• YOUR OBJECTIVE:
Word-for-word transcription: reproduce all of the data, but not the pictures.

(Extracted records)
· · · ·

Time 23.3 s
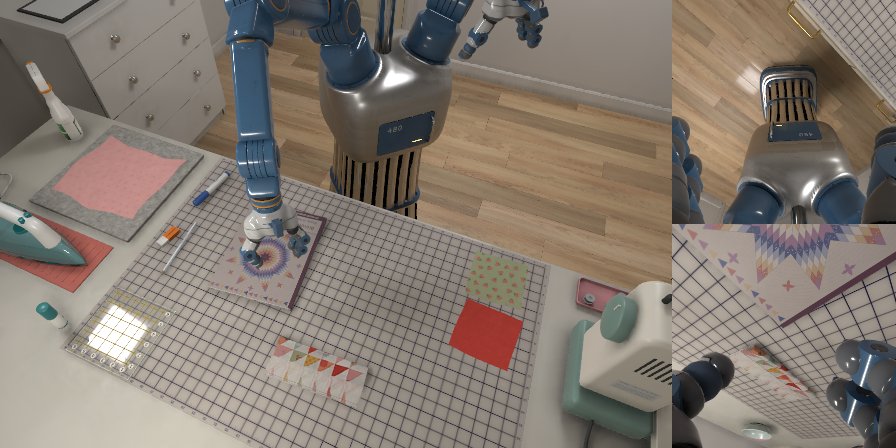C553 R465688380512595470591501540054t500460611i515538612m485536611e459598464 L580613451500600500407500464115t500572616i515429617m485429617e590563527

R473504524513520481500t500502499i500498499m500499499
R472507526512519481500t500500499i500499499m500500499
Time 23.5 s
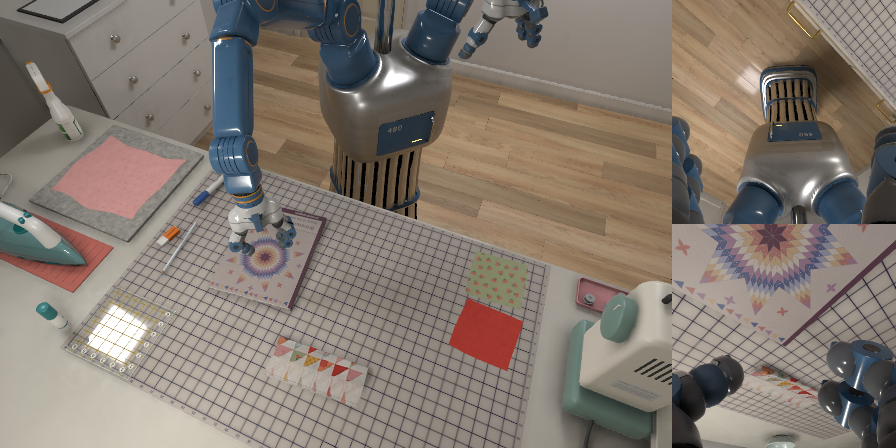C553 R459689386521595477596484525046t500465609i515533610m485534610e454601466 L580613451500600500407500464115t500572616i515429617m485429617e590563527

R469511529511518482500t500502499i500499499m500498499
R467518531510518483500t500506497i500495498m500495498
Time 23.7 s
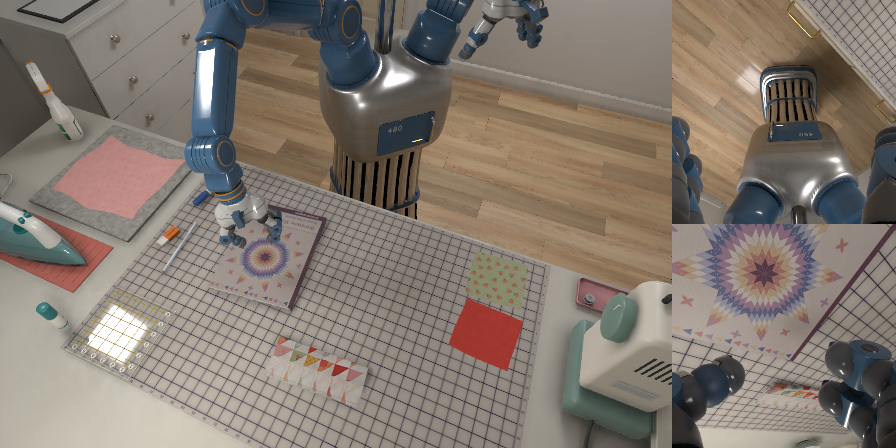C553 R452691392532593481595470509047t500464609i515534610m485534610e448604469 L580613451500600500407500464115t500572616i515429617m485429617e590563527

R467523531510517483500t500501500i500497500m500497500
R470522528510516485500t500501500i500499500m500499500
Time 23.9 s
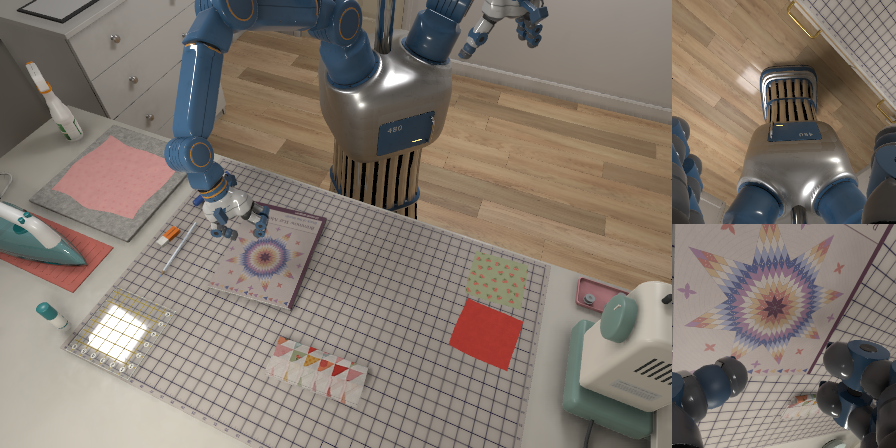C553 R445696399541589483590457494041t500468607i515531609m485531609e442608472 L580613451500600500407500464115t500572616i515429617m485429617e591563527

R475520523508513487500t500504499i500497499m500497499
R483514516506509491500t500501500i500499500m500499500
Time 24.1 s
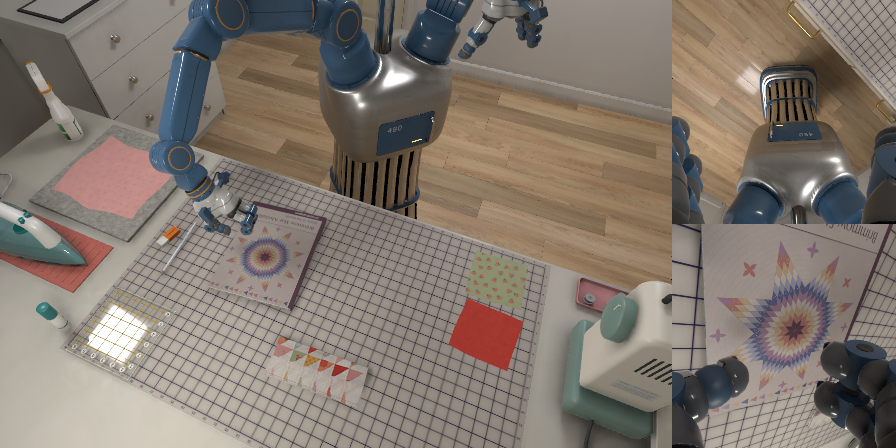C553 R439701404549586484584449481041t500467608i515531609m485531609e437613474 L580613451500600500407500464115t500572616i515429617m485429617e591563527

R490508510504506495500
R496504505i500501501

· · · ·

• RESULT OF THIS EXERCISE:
Time 23.3 s
C553 R465688380512595470591501540054t500460611i515538612m485536611e459598464 L580613451500600500407500464115t500572616i515429617m485429617e590563527

R473504524513520481500t500502499i500498499m500499499
R472507526512519481500t500500499i500499499m500500499
Time 23.5 s
C553 R459689386521595477596484525046t500465609i515533610m485534610e454601466 L580613451500600500407500464115t500572616i515429617m485429617e590563527

R469511529511518482500t500502499i500499499m500498499
R467518531510518483500t500506497i500495498m500495498
Time 23.7 s
C553 R452691392532593481595470509047t500464609i515534610m485534610e448604469 L580613451500600500407500464115t500572616i515429617m485429617e590563527

R467523531510517483500t500501500i500497500m500497500
R470522528510516485500t500501500i500499500m500499500
Time 23.9 s
C553 R445696399541589483590457494041t500468607i515531609m485531609e442608472 L580613451500600500407500464115t500572616i515429617m485429617e591563527

R475520523508513487500t500504499i500497499m500497499
R483514516506509491500t500501500i500499500m500499500
Time 24.1 s
C553 R439701404549586484584449481041t500467608i515531609m485531609e437613474 L580613451500600500407500464115t500572616i515429617m485429617e591563527

R490508510504506495500
R496504505i500501501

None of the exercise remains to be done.